Miro por la ventana con la cabeza borboteando y las neuronas apresurándose a empaquetar alfabéticamente todo el género de la temporada, para no empezar la nueva con asuntos pendientes; en mi cuarto suena la música, una canción que dice: "quizás la vida espera sobre la montaña". Me siento a escribir y trato de ordenar sobre folios o píxeles las adquisiciones espirituales y afectivas del año renqueante, como cada vez que un enero o falso renacer se deja ver en lontananza, pero en esta ocasión me desborda la cantidad de tareas, materias de mi ser, y ni sobre el papel soy capaz de recapitular o expresar cada una de ellas bajo una forma que conserve y manifieste todo su poder.
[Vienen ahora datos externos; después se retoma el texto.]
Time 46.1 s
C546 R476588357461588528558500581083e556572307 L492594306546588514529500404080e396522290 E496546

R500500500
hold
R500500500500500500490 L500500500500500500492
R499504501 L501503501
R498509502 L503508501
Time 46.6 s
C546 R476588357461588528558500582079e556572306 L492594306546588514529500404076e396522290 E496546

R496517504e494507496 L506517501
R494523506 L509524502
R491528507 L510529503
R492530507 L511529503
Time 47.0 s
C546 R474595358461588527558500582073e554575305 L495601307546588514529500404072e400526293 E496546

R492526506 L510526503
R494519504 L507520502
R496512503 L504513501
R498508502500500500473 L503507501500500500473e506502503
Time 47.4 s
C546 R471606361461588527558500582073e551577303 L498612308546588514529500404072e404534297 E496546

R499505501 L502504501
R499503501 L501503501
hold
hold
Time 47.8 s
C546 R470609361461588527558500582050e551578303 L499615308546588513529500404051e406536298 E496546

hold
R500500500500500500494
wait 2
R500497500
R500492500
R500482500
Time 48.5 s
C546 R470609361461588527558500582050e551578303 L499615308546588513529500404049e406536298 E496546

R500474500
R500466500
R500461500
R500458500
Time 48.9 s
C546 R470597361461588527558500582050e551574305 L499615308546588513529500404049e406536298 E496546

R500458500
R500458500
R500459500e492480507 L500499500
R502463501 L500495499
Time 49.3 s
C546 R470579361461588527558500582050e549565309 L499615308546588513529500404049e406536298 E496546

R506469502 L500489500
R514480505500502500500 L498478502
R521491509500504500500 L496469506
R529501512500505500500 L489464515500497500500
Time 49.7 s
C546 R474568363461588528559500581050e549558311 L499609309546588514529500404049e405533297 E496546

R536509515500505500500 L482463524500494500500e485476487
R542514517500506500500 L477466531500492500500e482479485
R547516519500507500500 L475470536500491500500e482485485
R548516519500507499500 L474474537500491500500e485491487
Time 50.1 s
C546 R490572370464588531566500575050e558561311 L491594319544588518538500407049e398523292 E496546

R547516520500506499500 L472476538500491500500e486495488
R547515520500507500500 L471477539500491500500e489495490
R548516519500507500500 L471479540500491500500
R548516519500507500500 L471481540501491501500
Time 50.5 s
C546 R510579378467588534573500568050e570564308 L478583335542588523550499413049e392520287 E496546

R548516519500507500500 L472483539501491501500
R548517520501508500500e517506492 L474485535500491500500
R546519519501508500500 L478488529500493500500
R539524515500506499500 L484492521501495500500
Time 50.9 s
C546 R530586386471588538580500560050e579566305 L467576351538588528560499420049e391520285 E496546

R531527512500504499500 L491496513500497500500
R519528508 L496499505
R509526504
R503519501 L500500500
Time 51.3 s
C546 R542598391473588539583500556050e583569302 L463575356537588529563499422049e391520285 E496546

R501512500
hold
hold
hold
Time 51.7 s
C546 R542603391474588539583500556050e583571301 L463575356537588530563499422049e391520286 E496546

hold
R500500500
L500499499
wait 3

La canción añade: "mientras yo espero...", y entonces comprendo mejor su significado, y sé también que no me atañe, porque no llego hoy ni mañana a cumbre alguna, sólo conquisto escalones que sí pudieran llevar a esa hipotética cima -que bien podría ser un abismo-, y entiendo que tampoco espero, no; sigo caminando sin aguardar a que esa vida venga a mí, porque al pie de la montaña sólo llegan las cosas en forma de alud y sepultan a quien no emprende nada.
¿Y cómo voy a obligar a la boca a recrear con sonidos todo aquello que el año me ha aportado si ni diez dedos lo han conseguido? Las vías de transmisión humanas siempre corrompen o sesgan los mensajes, qué le vamos a hacer. No sabría sacar íntegramente las sensaciones producidas por haber visitado nuevos mundos, paraísos, por haber hecho de ellos mi casa y sitio, por haber alcanzado una de las metas más costosas y emprendido un vuelo sin hilos, por haber encontrado un tesoro a los ojos de todos cuando había abandonado la búsqueda y ver cada día que sus riquezas no parecen tener fin. Y los recuerdos de todo ello, recientes e intensos, corretean libremente sin que quiera pedirles calma. Este peldaño contempla a los demás desde las alturas, sus baldosas se ligan con la certeza de la progresión y el ascenso; los próximos estarán cada vez más altos, y la cumbre será eso, una cumbre, pero sólo habrá una, al final, y el viaje a ella ya ha empezado, porque ahora conozco los rudimentos del vuelo y no miro hacia abajo, porque no voy solo, y las maletas casi vacías hacen que sea un viaje y no una huída.
Todo lleva el fantasma de lo irrepetible; es mejor surcar nuevos cielos que repetir eternamente. A todos, de corazón, un nuevo año lleno de paz y futuros e indelebles recuerdos.